Video-Text pre-training aims at learning transferable representations from
large-scale video-text pairs via aligning the semantics between visual and
textual information. State-of-the-art approaches extract visual features from
raw pixels in an end-to-end fashion. However, these methods operate at
frame-level directly and thus overlook the spatio-temporal structure of objects
in video, which yet has a strong synergy with nouns in textual descriptions. In
this work, we propose a simple yet effective module for video-text
representation learning, namely RegionLearner, which can take into account the
structure of objects during pre-training on large-scale video-text pairs. Given
a video, our module (1) first quantizes visual features into semantic clusters,
then (2) generates learnable masks and uses them to aggregate the features
belonging to the same semantic region, and finally (3) models the interactions
between different aggregated regions.

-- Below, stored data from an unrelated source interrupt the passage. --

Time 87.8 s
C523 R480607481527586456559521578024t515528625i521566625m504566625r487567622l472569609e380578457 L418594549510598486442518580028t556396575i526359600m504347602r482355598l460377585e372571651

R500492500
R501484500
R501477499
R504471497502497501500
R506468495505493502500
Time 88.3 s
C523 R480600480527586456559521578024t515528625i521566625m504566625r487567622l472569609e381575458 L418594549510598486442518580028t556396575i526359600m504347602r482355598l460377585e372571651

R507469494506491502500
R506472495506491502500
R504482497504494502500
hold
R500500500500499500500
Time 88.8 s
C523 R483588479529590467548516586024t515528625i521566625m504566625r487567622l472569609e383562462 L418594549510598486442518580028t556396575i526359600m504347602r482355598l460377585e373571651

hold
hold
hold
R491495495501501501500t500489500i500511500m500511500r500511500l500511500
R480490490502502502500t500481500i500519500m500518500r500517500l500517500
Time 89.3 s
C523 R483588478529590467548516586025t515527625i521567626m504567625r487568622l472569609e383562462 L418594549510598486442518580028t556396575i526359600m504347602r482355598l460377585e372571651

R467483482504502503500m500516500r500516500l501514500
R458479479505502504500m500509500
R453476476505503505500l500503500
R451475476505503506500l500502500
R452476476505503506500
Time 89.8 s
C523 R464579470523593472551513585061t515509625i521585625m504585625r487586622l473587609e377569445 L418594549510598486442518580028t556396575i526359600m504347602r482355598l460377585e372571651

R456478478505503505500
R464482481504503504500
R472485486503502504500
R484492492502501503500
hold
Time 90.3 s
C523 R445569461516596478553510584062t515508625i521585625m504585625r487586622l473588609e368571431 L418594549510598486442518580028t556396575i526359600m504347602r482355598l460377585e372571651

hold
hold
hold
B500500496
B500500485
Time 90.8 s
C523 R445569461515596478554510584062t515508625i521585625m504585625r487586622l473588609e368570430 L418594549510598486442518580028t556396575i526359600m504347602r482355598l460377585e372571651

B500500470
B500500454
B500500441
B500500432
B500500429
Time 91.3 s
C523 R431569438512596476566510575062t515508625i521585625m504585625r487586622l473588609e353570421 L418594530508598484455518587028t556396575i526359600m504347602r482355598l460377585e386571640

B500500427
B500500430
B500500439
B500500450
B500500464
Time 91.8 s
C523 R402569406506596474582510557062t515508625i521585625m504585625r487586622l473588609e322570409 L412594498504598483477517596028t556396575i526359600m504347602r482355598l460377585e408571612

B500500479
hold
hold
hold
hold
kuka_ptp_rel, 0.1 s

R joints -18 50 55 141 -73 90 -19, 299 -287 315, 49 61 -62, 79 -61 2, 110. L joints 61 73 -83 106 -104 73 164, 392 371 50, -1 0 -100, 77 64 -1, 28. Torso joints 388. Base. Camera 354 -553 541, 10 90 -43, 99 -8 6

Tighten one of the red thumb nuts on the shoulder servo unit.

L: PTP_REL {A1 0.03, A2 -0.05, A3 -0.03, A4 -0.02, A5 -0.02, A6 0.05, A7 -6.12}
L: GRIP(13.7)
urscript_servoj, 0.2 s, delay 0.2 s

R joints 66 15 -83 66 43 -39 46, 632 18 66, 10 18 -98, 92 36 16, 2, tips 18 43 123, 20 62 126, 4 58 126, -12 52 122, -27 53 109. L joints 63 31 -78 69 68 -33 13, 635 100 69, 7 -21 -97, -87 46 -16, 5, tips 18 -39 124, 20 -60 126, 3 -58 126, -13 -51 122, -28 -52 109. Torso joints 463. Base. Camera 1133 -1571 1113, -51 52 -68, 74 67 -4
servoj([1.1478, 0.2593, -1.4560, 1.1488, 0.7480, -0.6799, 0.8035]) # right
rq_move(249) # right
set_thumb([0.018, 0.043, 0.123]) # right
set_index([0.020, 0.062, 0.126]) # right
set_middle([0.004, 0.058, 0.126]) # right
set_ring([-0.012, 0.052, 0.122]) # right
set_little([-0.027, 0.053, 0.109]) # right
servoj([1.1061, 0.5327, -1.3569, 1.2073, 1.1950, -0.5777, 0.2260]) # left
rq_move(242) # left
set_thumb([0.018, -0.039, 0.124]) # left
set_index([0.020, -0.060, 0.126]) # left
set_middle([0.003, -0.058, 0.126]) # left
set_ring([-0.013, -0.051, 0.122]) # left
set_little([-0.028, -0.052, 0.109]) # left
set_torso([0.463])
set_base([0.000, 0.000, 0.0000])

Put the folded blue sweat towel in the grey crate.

In contrast to using off-the-shelf object
detectors, our proposed module does not require explicit supervision and is
much more computationally efficient. We pre-train the proposed approach on the
public WebVid2M and CC3M datasets. Extensive evaluations on four downstream
video-text retrieval benchmarks clearly demonstrate the effectiveness of our
RegionLearner. The code will be available at
this https URL

本研究提出一种新的视频文本表示学习模块（RegionLearner），能够在大规模视频文本对的预训练中考虑对象结构，并通过语义群聚来合并视觉特征，最终通过不同聚合区域之间的交互来建模，从而促进视频文本检索的效果。